Cloudflare Page Shield Integration

This document covers the complete Cloudflare Page Shield integration in bloqr-backend — from the Content Security Policy (CSP) header enforcement, to browser violation ingestion, to the Page Shield script-inventory sync that feeds the compiler’s rule pipeline.

Security highlight: This is a key differentiator. Every browser that loads your app is now a passive sensor that reports unauthorized script execution back to your D1 database, in real time, without any JavaScript instrumentation.

Overview
Architecture
CSP Enforcement
- Strict vs. Swagger CSP
- Extending the CSP
CSP Violation Reporting Endpoint
Page Shield Script-Inventory Sync
Configuration
Extensibility
Testing
Marketing Blurb

Overview

Cloudflare Page Shield is a client-side security product that:

Monitors every third-party script loaded on your pages and scores each one for malicious behaviour.
Enforces a Content Security Policy so that only declared origins can execute scripts or load resources.
Reports violations back to a configurable endpoint (report-uri) so you can detect and triage policy breaches in real time.

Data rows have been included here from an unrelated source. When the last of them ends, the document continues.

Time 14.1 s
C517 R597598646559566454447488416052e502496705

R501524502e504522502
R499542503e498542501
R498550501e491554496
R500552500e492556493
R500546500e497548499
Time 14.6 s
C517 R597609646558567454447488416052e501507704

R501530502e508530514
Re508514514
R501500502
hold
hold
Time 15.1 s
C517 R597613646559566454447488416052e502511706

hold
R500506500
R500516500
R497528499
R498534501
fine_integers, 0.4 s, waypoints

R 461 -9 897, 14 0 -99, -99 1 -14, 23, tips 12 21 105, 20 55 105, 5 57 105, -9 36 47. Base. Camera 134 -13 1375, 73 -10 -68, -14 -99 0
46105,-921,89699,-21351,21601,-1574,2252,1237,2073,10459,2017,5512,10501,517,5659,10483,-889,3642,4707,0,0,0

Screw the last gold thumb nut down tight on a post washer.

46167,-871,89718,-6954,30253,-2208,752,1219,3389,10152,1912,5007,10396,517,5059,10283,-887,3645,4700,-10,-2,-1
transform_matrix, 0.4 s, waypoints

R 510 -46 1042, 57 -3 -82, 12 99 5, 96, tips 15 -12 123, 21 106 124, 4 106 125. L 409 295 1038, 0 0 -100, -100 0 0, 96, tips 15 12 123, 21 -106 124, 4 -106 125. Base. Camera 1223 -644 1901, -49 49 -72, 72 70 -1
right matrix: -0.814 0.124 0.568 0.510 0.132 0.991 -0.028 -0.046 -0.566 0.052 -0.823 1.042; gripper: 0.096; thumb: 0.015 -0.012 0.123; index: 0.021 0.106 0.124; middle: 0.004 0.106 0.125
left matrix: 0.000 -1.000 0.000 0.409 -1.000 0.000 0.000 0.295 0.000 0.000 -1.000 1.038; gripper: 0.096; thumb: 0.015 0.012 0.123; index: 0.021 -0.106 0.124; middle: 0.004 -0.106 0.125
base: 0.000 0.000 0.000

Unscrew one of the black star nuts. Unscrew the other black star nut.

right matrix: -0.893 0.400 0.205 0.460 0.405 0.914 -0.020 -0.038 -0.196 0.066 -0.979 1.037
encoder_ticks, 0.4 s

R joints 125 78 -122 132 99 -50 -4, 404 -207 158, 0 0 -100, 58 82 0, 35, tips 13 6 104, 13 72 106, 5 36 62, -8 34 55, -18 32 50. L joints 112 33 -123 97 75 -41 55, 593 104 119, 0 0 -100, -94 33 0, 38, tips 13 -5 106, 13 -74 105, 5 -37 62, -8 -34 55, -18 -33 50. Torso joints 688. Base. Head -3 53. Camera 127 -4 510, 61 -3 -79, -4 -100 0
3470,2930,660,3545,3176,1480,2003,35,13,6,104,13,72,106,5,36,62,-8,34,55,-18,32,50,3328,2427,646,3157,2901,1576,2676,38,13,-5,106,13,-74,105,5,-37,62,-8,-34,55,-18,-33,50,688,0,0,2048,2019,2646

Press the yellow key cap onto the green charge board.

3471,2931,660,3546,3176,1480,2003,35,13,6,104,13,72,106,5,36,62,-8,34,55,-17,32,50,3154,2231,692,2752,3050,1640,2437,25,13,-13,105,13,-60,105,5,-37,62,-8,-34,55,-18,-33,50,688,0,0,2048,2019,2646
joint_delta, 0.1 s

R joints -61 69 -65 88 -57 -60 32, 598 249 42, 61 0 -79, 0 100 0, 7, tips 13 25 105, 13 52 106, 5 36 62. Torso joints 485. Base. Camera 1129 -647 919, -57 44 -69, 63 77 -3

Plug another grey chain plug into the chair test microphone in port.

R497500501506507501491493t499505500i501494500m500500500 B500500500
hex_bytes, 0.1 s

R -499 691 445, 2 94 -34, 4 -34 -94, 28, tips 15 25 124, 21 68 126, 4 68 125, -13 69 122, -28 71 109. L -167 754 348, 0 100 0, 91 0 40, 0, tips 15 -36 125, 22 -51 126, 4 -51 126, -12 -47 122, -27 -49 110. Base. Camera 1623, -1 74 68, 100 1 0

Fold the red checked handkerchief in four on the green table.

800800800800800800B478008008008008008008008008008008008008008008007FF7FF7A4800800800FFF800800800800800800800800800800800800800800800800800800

The bloqr-backend integrates all three capabilities:

Capability	Implementation
CSP enforcement	`worker/security-headers.ts` — `contentSecurityPolicyMiddleware()`
Violation ingestion	`worker/routes/csp-report.routes.ts` — `POST /api/csp-report`
Script-inventory sync → ABP rules	`scripts/sync-pageshield-allowlist.ts` + `worker/handlers/scheduled.ts` (stub)
Shared rule utilities	`src/utils/pageshield-rules.ts`
Compiler pipeline	`src/cli/CliApp.deno.ts` — `appendPageShieldSources()`

Architecture

flowchart TD
    Browser["🌐 Browser"] -->|"Loads page"| CF["Cloudflare Edge"]
    CF -->|"Response + CSP header"| Browser

    Browser -->|"Script violates CSP"| ViolationReport["POST /api/csp-report\n(application/csp-report)"]
    ViolationReport --> BodSize["bodySizeMiddleware()\n(payload cap)"]
    BodSize --> RateLimit["rateLimitMiddleware()\n(flood protection)"]
    RateLimit --> ZodValidate["Zod: CspReportBodySchema\n(400 on invalid)"]
    ZodValidate --> D1["D1: csp_violations\n(persisted)"]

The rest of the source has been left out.